PAPARAZZIINDO.com. SINJAI - Pemerintah Kabupaten Sinjai melalui Dinas Kesehatan terus mematangkan kesiapsiagaan pegawainya dalam menghadapi situasi darurat. Kamis (07/05/2026).
Memasuki hari kedua, kegiatan In House Training Bantuan Hidup Dasar (BHD) kini berfokus pada simulasi praktik dan penilaian keterampilan langsung bagi para pegawai di lingkup Pemkab Sinjai.
Fokus pada praktik ini dinilai krusial karena keberhasilan menyelamatkan nyawa dalam kondisi kritis sangat bergantung pada ketepatan dan kecepatan tindakan di lapangan, bukan sekadar pemahaman teori.
Dalam agenda ini, Dinas Kesehatan menggandeng Ikatan Dokter Indonesia (IDI) serta Persatuan Perawat Nasional Indonesia (PPNI) Cabang Sinjai untuk memastikan materi yang diberikan sesuai dengan standar medis profesional.

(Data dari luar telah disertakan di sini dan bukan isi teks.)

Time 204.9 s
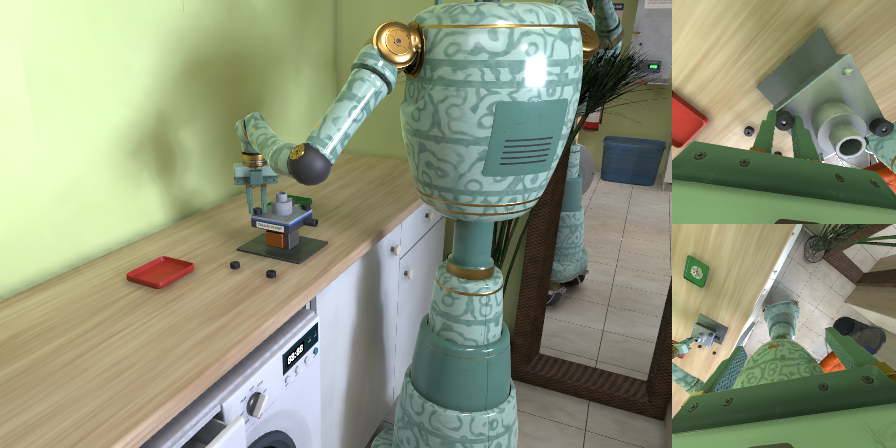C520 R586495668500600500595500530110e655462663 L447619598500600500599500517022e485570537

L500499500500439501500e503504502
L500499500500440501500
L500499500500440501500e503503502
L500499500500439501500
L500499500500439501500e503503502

Sekretaris Daerah sekaligus Plt. Kepala Dinas Kesehatan Kabupaten Sinjai, Andi Jefrianto Asapa, menegaskan bahwa kemampuan memberikan pertolongan pertama wajib dimiliki seluruh pegawai. Menurutnya, kondisi kegawatdaruratan seperti henti jantung atau henti napas bisa menimpa siapa saja dan kapan saja tanpa prediksi.
Andi Jefrianto berharap melalui pelatihan ini, para aparatur tidak hanya sekadar paham, tetapi mampu menjadi perpanjangan tangan tenaga medis yang sigap di lingkungan kerja masing-masing.
Dengan adanya simulasi intensif ini, Pemkab Sinjai optimis dapat menciptakan lingkungan kerja yang lebih aman dan peduli, di mana setiap pegawai siap menjadi "alarm" sekaligus penolong pertama sebelum bantuan medis lanjutan tiba di lokasi.